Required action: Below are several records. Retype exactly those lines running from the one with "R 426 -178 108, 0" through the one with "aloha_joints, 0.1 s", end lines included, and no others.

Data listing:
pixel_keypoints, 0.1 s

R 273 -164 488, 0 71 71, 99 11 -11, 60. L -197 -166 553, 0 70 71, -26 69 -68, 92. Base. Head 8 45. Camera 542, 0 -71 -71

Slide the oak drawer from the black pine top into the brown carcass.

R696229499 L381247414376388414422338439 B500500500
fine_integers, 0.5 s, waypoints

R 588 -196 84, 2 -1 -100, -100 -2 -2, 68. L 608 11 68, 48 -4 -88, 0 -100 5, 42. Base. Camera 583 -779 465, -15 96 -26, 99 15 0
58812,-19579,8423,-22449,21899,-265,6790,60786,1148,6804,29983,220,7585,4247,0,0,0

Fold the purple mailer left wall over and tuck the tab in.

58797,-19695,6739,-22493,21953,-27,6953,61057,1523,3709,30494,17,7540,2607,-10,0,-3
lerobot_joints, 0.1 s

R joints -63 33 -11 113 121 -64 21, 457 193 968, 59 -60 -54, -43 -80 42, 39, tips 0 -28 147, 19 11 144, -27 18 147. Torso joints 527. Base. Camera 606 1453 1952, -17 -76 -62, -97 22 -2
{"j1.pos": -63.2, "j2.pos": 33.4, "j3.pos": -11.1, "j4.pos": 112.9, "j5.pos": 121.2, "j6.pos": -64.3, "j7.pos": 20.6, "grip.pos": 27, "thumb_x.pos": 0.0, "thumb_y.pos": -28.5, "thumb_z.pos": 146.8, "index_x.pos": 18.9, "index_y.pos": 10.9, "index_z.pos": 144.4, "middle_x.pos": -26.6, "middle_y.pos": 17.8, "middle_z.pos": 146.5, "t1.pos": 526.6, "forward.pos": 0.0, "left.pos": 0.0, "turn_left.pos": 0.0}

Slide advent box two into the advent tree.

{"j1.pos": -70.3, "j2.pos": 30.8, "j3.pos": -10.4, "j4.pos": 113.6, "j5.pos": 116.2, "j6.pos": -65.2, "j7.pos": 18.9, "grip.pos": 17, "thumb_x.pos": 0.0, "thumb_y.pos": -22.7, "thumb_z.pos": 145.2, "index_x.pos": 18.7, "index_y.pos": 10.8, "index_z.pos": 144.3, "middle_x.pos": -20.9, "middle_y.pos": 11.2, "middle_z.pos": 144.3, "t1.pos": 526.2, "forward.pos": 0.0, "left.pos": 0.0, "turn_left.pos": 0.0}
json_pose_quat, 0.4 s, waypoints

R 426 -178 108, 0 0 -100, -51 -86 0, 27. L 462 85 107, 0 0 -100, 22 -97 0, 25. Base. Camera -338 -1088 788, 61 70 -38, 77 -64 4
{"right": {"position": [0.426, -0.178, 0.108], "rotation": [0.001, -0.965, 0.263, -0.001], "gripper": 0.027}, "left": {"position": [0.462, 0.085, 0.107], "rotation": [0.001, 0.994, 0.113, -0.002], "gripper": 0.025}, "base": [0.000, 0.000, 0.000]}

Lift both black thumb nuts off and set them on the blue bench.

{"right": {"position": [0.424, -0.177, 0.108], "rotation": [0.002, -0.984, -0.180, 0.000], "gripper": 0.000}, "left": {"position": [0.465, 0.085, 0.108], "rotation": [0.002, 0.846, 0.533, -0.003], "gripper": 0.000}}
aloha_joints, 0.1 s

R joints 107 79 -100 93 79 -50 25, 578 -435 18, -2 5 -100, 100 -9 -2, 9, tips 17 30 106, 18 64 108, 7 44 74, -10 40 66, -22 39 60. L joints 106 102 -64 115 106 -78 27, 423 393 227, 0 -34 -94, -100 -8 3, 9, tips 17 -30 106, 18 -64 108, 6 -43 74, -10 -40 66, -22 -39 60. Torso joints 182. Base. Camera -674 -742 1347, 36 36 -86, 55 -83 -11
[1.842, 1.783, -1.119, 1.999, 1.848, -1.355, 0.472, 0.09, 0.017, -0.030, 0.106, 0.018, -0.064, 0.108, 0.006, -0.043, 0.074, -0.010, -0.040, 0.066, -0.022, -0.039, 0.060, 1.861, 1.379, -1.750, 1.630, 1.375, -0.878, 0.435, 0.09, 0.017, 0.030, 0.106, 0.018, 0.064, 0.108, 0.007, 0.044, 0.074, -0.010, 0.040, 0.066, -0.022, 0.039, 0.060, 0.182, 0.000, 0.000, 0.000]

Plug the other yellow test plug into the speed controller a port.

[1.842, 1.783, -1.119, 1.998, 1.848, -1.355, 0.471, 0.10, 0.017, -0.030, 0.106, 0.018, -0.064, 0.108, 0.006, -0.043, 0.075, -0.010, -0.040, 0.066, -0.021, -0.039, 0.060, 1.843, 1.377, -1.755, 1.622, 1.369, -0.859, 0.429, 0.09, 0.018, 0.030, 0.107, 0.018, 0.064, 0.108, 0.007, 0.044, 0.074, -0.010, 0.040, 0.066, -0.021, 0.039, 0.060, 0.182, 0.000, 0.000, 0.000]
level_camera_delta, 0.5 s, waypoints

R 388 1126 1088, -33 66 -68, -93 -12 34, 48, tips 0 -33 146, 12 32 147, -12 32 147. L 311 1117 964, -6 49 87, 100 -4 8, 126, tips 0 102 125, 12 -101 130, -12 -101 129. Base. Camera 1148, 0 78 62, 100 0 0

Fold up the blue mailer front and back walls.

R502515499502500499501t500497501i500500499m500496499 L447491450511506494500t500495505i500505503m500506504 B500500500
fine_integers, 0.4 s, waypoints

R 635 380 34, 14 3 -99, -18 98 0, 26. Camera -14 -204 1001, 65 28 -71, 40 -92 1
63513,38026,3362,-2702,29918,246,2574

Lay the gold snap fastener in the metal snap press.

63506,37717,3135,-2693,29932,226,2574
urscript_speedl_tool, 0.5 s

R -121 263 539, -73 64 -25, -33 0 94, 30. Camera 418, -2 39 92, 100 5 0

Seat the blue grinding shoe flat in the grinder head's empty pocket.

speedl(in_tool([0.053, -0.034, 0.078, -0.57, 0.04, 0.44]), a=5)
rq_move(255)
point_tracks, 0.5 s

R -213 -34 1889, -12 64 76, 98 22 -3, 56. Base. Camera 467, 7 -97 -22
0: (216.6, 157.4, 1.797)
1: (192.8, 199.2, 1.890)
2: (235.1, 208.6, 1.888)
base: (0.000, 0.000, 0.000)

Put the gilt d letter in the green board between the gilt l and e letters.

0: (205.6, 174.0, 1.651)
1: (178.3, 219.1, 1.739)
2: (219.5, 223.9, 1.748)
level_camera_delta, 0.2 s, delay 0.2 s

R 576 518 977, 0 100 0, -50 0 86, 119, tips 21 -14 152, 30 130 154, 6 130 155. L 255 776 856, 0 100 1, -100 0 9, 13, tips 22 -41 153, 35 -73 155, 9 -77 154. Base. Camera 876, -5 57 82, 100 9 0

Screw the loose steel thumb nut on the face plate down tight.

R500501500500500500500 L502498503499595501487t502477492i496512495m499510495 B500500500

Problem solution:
R 426 -178 108, 0 0 -100, -51 -86 0, 27. L 462 85 107, 0 0 -100, 22 -97 0, 25. Base. Camera -338 -1088 788, 61 70 -38, 77 -64 4
{"right": {"position": [0.426, -0.178, 0.108], "rotation": [0.001, -0.965, 0.263, -0.001], "gripper": 0.027}, "left": {"position": [0.462, 0.085, 0.107], "rotation": [0.001, 0.994, 0.113, -0.002], "gripper": 0.025}, "base": [0.000, 0.000, 0.000]}

Lift both black thumb nuts off and set them on the blue bench.

{"right": {"position": [0.424, -0.177, 0.108], "rotation": [0.002, -0.984, -0.180, 0.000], "gripper": 0.000}, "left": {"position": [0.465, 0.085, 0.108], "rotation": [0.002, 0.846, 0.533, -0.003], "gripper": 0.000}}
aloha_joints, 0.1 s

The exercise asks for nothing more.